Additionally, this week WIRED Security wrote about how Facebook is finally being transparent about its playbook for counterterrorism. We wrote about the frighteningly common screw up that left 198 million records exposed on the open website, for anyone (cough Russian hackers perhaps cough) to see. We also explained how worried you should be about that. We highlighted a new way for hackers to get into processors that involves, well, just the wave of a hand. And finally, 19 lawmakers sent President Trump a letter this week demanding he look into the Ukrainian power grid attack.

But that's not all. Each Saturday we round up the important security stories that WIRED didn't break or cover in-depth this week. As usual, click on the headlines to read the full story, and stay safe out there.

The Washington Post has by far the most detailed account yet of the Obama administration's attempt---and ultimate failure---to effectively respond to Russia's meddling in the US election. That failure resulted from a mix of delicate politics, denialism about the extent of Russia's meddling, and the sheer unprecedented nature of Russia's election hacking. The Obama administration considered retaliatory cyberattacks, sanctions designed to "cripple" the Russian economy. Officials even considered plans as specific as sanctions against Putin himself, leaks of damaging information about the Russian president, sanctions against the Russian security firm Kaspersky, and even went so far as to authorize American government hackers to lay the groundwork for disruptive attacks on Russian infrastructure. But ultimately those measures' potential for collateral damage and fears of reprisal hemmed in America's response, which was ultimately limited to sanctions against a small group of known Russian intelligence officials and companies believed to be involved in the election hack, the expelling of 35 diplomats from the US, and the seizure of two Russian compounds on US soil. "I feel like we sort of choked," one former senior White House official told the Post.

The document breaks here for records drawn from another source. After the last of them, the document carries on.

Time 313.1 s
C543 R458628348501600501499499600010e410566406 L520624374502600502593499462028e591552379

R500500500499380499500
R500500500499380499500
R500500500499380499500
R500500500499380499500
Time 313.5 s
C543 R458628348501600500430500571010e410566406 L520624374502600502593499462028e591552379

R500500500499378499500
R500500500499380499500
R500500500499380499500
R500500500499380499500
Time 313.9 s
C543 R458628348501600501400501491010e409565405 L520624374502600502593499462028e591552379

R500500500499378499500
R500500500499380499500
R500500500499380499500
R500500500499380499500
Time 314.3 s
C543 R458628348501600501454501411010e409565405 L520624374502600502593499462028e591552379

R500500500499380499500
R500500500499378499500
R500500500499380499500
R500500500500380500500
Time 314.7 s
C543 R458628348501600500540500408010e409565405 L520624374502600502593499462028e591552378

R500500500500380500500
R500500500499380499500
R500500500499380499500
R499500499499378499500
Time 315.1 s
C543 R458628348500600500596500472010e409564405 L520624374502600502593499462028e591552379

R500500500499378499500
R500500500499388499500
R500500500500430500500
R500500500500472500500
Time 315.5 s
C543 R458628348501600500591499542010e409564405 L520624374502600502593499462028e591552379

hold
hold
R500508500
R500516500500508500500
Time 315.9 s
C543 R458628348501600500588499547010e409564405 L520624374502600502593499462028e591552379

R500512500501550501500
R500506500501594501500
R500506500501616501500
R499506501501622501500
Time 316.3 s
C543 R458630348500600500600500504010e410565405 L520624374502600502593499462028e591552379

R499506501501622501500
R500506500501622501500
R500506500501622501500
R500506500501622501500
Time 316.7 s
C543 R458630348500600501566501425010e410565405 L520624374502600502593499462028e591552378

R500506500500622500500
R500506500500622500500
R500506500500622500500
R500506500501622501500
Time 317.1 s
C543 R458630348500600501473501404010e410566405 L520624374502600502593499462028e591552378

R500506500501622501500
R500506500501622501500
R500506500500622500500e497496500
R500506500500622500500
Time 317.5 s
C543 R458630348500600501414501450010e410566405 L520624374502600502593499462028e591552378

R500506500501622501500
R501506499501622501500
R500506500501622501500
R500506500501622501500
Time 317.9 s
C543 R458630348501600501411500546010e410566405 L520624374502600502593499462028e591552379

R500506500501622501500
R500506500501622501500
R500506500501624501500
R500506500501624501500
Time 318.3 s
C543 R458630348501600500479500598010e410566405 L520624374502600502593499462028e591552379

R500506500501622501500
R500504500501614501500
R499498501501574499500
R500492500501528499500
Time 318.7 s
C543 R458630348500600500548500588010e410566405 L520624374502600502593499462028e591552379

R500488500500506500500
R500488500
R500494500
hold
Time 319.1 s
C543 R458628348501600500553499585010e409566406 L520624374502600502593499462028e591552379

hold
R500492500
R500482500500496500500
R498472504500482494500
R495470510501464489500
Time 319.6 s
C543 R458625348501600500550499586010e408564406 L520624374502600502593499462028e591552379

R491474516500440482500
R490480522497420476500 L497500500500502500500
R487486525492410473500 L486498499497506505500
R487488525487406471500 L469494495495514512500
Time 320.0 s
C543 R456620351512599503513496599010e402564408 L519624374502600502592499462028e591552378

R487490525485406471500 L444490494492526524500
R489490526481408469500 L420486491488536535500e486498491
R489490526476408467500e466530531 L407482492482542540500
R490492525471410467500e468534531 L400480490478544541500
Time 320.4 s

In Censorship News, China Has Banned Livestreaming on Some Sites

Livestreaming presents an especially tricky problem for moderators tasked with keeping websites clean of violence and explicit material. As we've written about at length, artificial intelligence can't monitor streams in real-time to augment moderators, and it's not feasible for human employees of social media sites to watch every live stream as it's happening. This week, according to a report in the Financial Times, China decided the way it would deal with that was to ban live streaming altogether on its major social sites. China has long history of censorship; WIRED dubbed its approach to keeping the web government-sanctioned the "Great Chinese Firewall" all the way back in 1997. Now that firewall has come for streaming, too.

Rarely---if ever!---is cybersecurity news adorable or heartwarming. The news that the Girls Scouts of America will now let girls earn cybersecurity badges is both. According to Sylvia Acevedo, the CEO of Girl Scouts, it was scouts themselves who asked for such a badge. To make it possible, the scouts are partnering with cybersecurity firm Palo Alto Networks, to teach the scouts about privacy, identity theft, and hacking, according to ABC News. Now if only congress would set up a badge system like this...

Hackers released stolen episodes of the Netflix original series Orange Is the New Black online in April before the show had officially aired, and in doing so appeared to follow through on a ransomware threat against Larsen Studios, which did the audio post-production on the show. Now it turns out, according to Variety, that the Larsen executives had already paid the hackers the ransom they'd asked for when they decided to release the episodes anyway--not that it really had much affect on Netflix's bottom line. How did those hackers get the show in the first place? Good old Windows 7 running on a computer at Larsen Studios.